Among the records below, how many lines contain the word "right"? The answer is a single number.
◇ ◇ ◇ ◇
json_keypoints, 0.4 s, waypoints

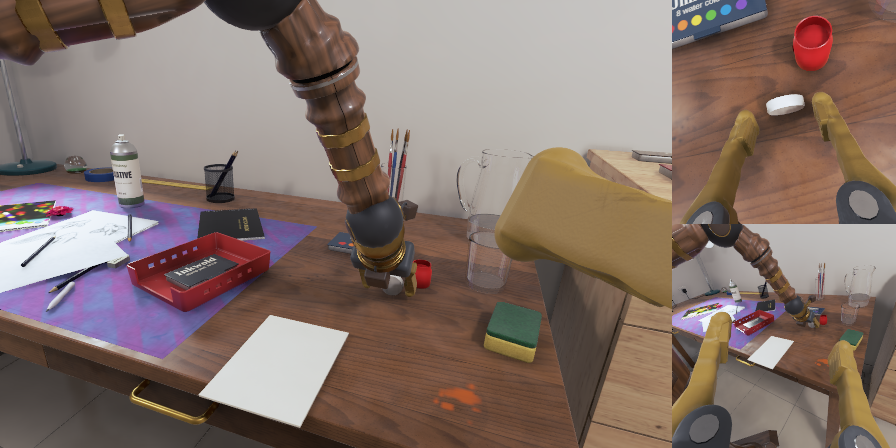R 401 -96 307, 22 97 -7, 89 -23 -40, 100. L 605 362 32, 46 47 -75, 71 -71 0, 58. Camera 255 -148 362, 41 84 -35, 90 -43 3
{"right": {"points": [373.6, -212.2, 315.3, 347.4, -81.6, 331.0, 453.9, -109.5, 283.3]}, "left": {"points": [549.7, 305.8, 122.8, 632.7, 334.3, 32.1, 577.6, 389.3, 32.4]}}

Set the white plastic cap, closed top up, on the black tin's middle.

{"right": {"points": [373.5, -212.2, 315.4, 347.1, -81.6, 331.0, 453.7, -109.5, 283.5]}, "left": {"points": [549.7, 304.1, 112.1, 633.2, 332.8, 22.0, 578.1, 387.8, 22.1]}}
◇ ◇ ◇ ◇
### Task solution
2